Почти сразу навалилась халтура. Илью так увлекла эта постоянная активность, когда на раз в две или три недели выдавался единственный день отдыха, так понесла работа, что он не сразу заметил, насколько это тяжело, будто усталость описала некий полный круг, зашла с другой стороны и стала даже бодрить в течение рабочего дня. Несколько лет подряд Илья приходил домой, ужинал, отмечал очередного жильца, жиличку, бывало и так, что сразу семейную пару, да еще и с ребенком, мылся, уходил к себе в комнату и не засыпал даже, не вырубался, а такое было, словно кто-то батарейки из него вытаскивал, но и этому спасительному мраку фоном служили телевизор, разговоры, ходьба, покашливания, плач чужого ребенка. Илья стал намекать матери, чтобы она завязывала со сдачей комнаты очередным жильцам, поскольку утомительно было в единственный выходной ждать своей очереди в ванную, тесниться на кухне. Деньги, в конце концов, имелись уже. «Раз есть деньги – съезжай, у меня тоже планы, я еще молодая вполне себе женщина», – сказала мама. Связаны эти слова были с тем, что к ним как раз подселился ровесник мамы – сорока с чем-то завскладом с серьезными намерениями. По-хорошему, нужно было просто встретить его на улице, слегка намекнуть, чуть-чуть потолкать в плечо, однако вместо этого Илья действительно снял квартиру с мебелью в другом конце города и в тот же день запихал все свои вещи в рюкзак и переехал двумя трамваями на новое место.
Сначала было беспокойство, будто у собаки, он ходил из угла в угол, смотрел с необыкновенной высоты на кажущийся чужим двор, сходил в магазин и, зачем-то пожадничав, купил сразу четыре банки пива, а потом выпил их минут за двадцать. Долго сидел напротив телевизора, совершенно не видя передачу, увлеченный чем-то непонятным внутри себя, а затем внезапно сообразил, что ведь двадцать с лишним лет вообще ни одного дня не оставался один дома и вне дома так, чтобы кто-то не смеялся, не стучался к нему, чтобы не было вероятности, что кто-нибудь приблизится и начнет задавать вопросы, рассказывать истории, будет молчать рядом, окликнет, вздохнет, станет жаловаться на что-нибудь, смотреть, советовать, учить, сетовать, завязывать разговор о погоде, политике, жизни вообще, греметь посудой на кухне и громко вздыхать, расстроенно резать овощи на разделочной доске, обсуждать его без него самого, сплетничать о соседях, обсуждать срам в телевизоре и газетах, винить правительство, винить коммунальные службы, кондукторов, транспорт, продавцов, цены, рассказывать один и тот же анекдот, лезть с внезапными поцелуями и внезапными объятиями, спрашивать, что он ел и что будет есть.
Он понял: вся его жизнь, от рождения, через детский сад, школу, пионерские лагеря, училище, армию, работу, была будто один день какого-то чужого, очень шумного праздника, где веселились все, кроме него.

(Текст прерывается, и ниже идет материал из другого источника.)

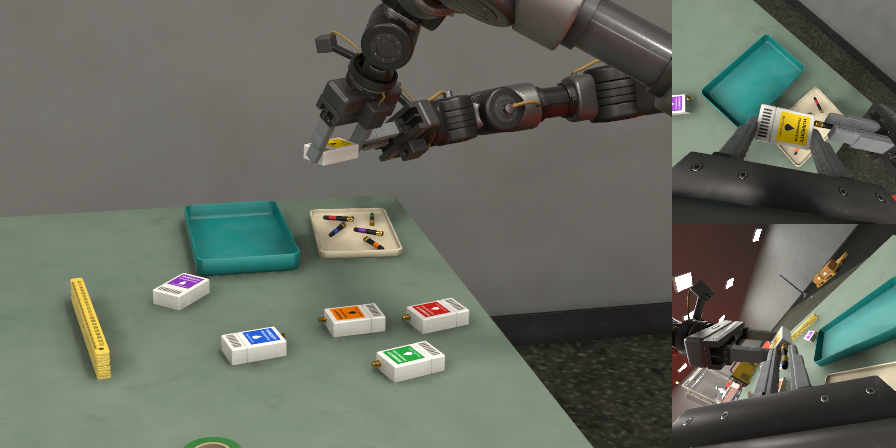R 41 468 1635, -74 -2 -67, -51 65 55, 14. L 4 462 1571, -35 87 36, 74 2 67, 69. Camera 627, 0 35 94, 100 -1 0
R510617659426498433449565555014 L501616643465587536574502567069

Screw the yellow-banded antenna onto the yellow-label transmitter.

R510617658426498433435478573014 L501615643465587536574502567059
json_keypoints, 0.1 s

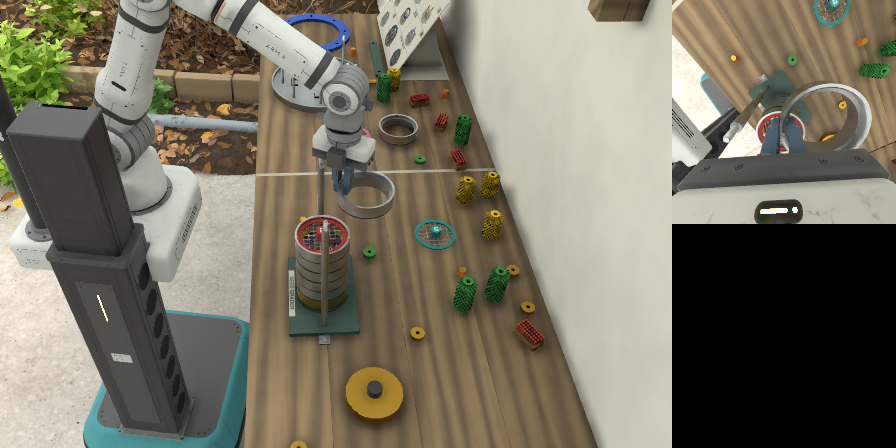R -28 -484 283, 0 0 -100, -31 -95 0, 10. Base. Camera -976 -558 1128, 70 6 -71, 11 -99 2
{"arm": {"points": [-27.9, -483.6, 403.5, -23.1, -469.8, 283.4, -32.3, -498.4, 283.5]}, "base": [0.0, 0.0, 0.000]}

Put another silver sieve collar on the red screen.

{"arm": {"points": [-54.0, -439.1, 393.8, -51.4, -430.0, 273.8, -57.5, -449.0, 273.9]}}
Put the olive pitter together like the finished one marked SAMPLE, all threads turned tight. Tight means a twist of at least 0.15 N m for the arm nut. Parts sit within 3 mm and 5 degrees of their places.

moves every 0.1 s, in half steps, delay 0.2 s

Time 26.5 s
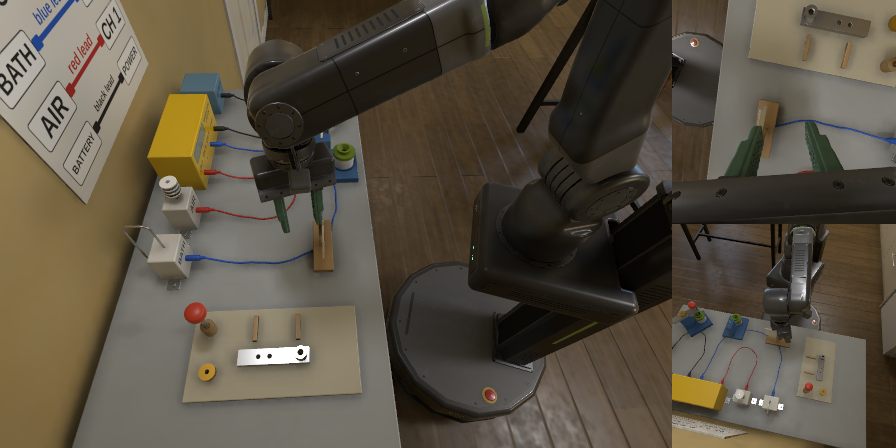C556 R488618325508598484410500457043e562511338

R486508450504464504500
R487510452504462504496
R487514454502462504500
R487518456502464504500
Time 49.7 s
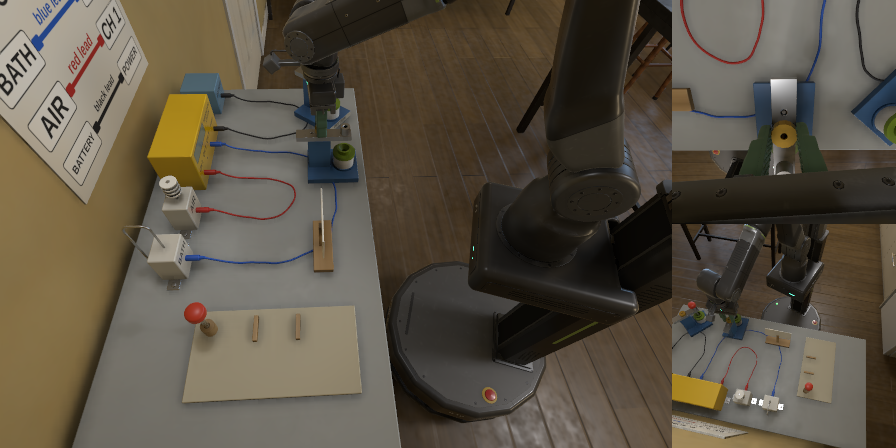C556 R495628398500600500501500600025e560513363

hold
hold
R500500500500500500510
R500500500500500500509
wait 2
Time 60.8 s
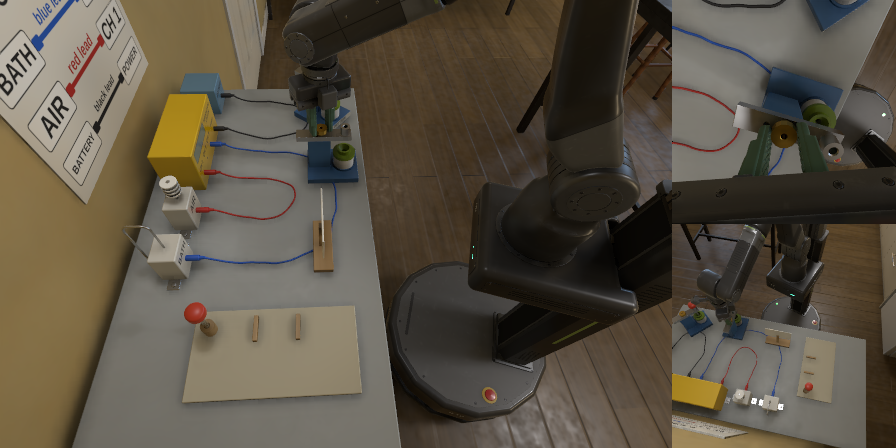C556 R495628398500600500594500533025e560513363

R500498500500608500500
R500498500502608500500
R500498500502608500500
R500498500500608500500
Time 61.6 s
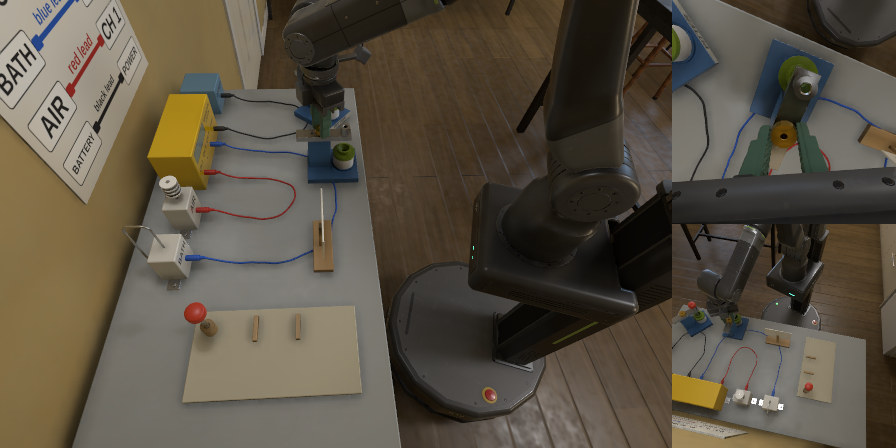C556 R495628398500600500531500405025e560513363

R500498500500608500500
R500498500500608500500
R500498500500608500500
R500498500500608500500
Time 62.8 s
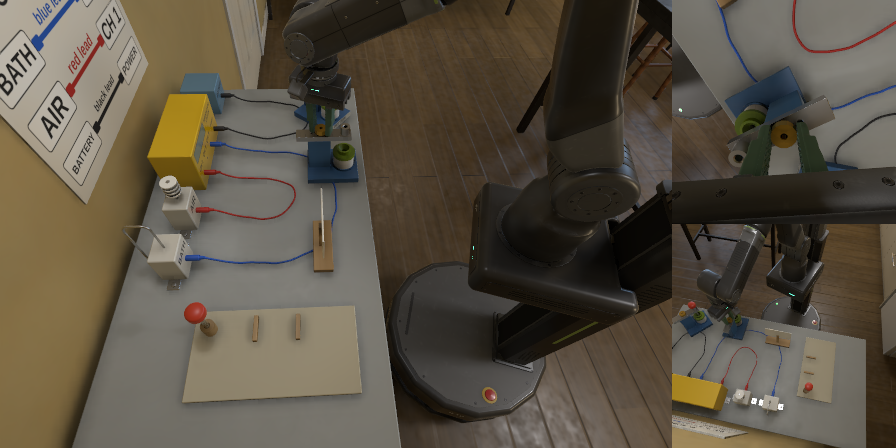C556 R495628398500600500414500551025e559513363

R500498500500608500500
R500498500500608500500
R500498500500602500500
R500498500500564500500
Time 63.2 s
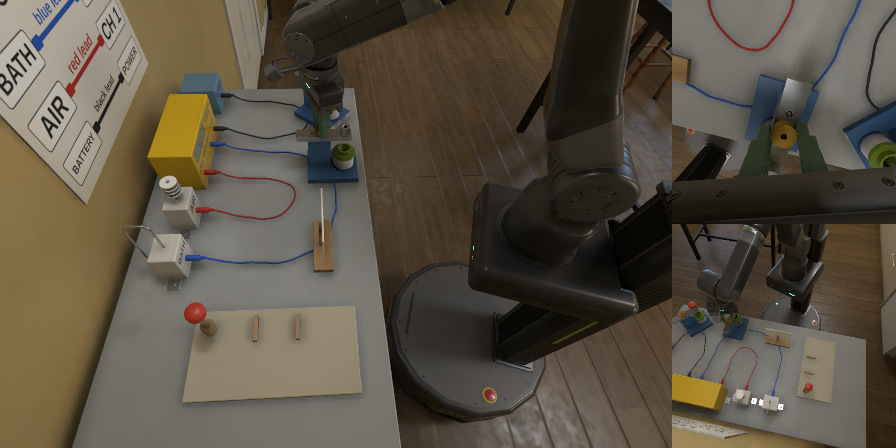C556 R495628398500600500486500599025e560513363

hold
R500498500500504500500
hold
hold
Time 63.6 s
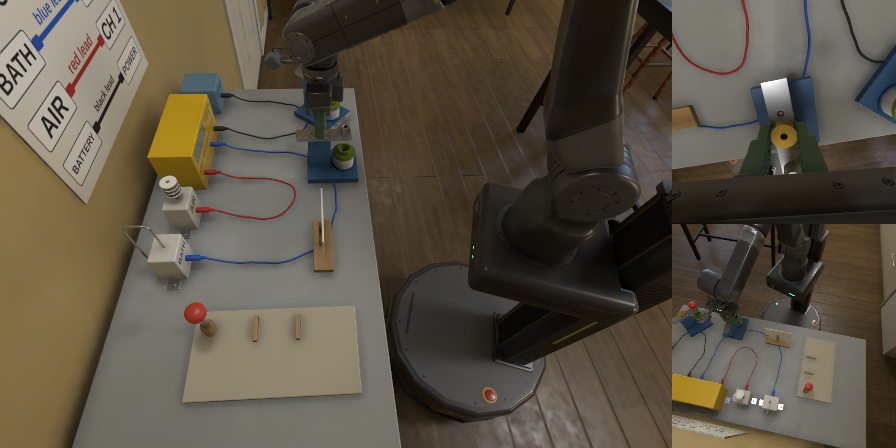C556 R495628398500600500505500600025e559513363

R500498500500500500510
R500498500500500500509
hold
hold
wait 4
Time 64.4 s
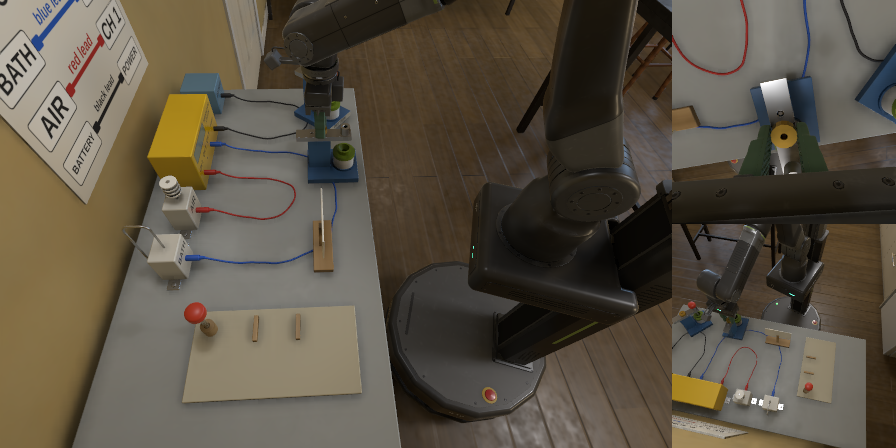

Без конца его дергали, порой вытаскивали на общее обозрение, ждали от него чего-то, а он хотел только спать, но спать было еще рано. Теперь был вечер после этого немыслимо длинного праздничного дня, прошедшего как бы в тесном и душном Доме культуры, где по прихоти пожилого директора переусердствовали с температурой парового отопления, Илья будто вышел из этого дома на зимний воздух. То, что он принимал за отдых, когда отстранялся от общего гвалта, не было вовсе отдыхом, а только передышкой. Оказалось, что под тем расслаблением, к какому он привык от рождения, таился невероятный покой, охвативший его теперь с такой мощью, что не было сил встать.